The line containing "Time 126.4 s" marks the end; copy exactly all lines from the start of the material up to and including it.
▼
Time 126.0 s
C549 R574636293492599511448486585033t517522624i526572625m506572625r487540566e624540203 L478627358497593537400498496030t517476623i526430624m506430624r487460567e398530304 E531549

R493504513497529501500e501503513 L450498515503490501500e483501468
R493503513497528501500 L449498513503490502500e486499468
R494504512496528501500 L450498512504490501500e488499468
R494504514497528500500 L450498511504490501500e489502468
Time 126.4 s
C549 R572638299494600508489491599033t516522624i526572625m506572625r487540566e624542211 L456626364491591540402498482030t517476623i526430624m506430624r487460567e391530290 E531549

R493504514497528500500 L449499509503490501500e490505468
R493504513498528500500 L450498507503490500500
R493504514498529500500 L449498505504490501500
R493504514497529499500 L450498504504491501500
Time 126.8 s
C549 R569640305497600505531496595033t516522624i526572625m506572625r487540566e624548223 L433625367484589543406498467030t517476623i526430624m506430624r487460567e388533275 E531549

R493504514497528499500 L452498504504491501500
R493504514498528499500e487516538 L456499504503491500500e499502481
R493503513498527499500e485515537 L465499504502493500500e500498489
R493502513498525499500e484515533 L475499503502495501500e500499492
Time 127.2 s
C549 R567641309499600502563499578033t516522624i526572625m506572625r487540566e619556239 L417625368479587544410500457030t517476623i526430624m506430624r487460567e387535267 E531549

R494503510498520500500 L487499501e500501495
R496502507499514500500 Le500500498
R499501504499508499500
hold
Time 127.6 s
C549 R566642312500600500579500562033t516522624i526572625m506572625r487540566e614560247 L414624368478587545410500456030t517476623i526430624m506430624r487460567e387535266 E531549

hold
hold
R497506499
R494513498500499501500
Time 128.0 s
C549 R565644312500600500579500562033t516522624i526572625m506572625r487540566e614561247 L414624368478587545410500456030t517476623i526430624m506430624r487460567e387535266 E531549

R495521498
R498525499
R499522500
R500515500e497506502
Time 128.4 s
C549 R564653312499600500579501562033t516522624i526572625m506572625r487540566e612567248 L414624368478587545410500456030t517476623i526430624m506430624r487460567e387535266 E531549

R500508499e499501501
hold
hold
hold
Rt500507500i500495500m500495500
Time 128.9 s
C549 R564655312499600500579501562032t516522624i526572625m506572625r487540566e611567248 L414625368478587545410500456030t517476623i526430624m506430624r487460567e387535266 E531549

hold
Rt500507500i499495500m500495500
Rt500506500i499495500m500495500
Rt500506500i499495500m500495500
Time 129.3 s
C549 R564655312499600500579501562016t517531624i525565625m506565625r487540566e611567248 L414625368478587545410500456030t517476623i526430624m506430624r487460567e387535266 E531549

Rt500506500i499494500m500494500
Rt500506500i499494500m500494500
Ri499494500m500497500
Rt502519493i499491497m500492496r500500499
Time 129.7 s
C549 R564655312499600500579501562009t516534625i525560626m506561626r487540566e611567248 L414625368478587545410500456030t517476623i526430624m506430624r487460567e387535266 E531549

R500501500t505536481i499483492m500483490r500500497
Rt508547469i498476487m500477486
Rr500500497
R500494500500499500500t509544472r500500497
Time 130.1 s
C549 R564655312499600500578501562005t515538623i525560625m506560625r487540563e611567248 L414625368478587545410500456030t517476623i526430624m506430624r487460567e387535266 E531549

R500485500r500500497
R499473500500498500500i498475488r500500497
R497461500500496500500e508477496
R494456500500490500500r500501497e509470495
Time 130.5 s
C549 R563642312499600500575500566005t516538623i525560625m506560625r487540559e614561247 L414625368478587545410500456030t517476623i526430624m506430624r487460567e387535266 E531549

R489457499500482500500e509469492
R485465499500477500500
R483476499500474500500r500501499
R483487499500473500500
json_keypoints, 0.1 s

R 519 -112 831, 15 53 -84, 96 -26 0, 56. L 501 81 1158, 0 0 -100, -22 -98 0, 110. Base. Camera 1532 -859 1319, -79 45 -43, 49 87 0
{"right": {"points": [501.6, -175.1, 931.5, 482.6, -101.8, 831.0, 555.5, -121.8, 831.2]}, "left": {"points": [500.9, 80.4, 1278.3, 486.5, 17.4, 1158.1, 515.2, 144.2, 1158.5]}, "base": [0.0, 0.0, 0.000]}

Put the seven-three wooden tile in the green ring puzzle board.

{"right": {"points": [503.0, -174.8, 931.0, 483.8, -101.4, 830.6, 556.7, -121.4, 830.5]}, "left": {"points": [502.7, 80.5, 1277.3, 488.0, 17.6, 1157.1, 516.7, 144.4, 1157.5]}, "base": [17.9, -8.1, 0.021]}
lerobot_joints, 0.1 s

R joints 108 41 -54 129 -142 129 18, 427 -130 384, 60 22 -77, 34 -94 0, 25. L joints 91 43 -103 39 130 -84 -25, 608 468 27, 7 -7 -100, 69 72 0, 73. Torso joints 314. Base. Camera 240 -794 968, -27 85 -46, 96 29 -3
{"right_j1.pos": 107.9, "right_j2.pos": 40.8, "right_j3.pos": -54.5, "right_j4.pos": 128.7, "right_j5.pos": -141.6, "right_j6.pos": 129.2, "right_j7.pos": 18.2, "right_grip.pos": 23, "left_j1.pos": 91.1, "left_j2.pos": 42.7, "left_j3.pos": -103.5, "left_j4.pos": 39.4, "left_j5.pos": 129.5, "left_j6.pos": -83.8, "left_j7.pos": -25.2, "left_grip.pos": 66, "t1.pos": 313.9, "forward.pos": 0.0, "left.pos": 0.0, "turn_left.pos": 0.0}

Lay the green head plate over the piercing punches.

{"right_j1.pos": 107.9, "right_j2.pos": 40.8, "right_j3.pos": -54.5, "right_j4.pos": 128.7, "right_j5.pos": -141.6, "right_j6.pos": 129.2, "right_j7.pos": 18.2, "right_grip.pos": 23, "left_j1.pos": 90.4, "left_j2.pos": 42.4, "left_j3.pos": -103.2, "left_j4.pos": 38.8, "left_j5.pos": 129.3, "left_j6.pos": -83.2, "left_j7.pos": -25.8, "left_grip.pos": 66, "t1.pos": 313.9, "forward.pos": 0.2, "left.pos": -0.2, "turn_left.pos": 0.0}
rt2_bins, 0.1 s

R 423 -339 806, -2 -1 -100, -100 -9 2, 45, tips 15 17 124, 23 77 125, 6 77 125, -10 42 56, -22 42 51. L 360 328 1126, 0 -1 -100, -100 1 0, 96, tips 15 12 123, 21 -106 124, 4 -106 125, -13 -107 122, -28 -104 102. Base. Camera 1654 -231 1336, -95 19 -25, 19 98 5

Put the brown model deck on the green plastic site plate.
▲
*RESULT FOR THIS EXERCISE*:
Time 126.0 s
C549 R574636293492599511448486585033t517522624i526572625m506572625r487540566e624540203 L478627358497593537400498496030t517476623i526430624m506430624r487460567e398530304 E531549

R493504513497529501500e501503513 L450498515503490501500e483501468
R493503513497528501500 L449498513503490502500e486499468
R494504512496528501500 L450498512504490501500e488499468
R494504514497528500500 L450498511504490501500e489502468
Time 126.4 s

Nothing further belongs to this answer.